雷神山古墳~東北地方最大級の古墳~【20/7/19訪問】

<カテゴリ:文化・遺産>


 地元の方もあまりご存じなかったのですが、書物によると名取市にある雷神山古墳は、東北最大級の前方後円墳のようです。「最大」と書かずに「最大級」と書かれているということは、別の地に同等規模の古墳があるに違いありません。一方、雷神山古墳の長さは168mもあり、こちらの方は東北最大のようです。

雷神山古墳
雷神山古墳

 かねてよりこの東北地方最大級の前方後円墳を訪れたいと思っていましたが、それが実現したのは2020年の7月19日でした。2020年といえば、コロナによるパンデミックになった年で、4月には全国に初めての緊急事態宣言が発動されました。また同時に2020年といえば、東日本大震災の影響で長期間普通となっていた常磐線が、何度かの部分開通を経て、3月14日に全面開通した年でもあります。常磐線はJRの鉄道の中でも「本線」ではない路線の中で最も長い路線です。東北地方の鉄道をほぼ踏破した私でしたが、この常磐線だけは乗車していない区間があったので、全面開通の日を楽しみにしていました。

 

館腰駅
館腰駅

 このように2020年は、コロナ禍を避けながらも常磐線走破をテーマとして、何回かにわけて東北本線(仙台~岩沼)と常磐線の東北地方部分(岩沼~勿来間)を旅しました。雷神山古墳を訪れたのは、その2回目です。緊急事態宣言の解除を待ち、かつ混雑を避けるため夏休みに入る直前に出向きました。

 当日は東北新幹線で仙台に向かい、その後、上りの普通列車に乗り館腰駅で降りました。少しでも空いている時期がいいと思い、夏休みに入る直前を狙ったのですが、予想以上に新幹線は空いていて、なんと私の乗っている車両(自由席車両)は私だけという贅沢なものでした。これもコロナ禍の影響でしょうか。

館腰神社
館腰神社

 実はその日は名取市でもう1件、館腰神社にも訪れたく、館腰神社経由で雷神山神社に向かいました。

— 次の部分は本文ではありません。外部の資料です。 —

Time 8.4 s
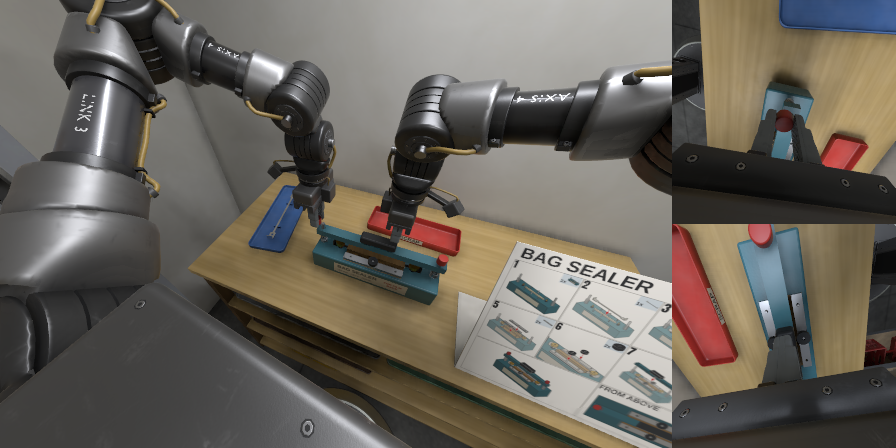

 余談ではありますが、以前はその地を訪れると、まず駅にある観光案内所に行き、そこで地図をもらい、その地図を頼りに目的地を訪れたものです。今はMAPアプリさえあれば、ほぼ全国どこでも案内してくれます。本当に便利な時代になりました。ただ時々、MAPはとんでもない経路を案内してくれます。この日、最初に訪れた館腰神社もとんでもなく遠回りをさせられてしまい、予定していた倍の時間を要してしまいました。もし昔ながらの地図を頼りにしていれば、もっと早く到達したに違いありません。これについては別の機会で触れたいと思います。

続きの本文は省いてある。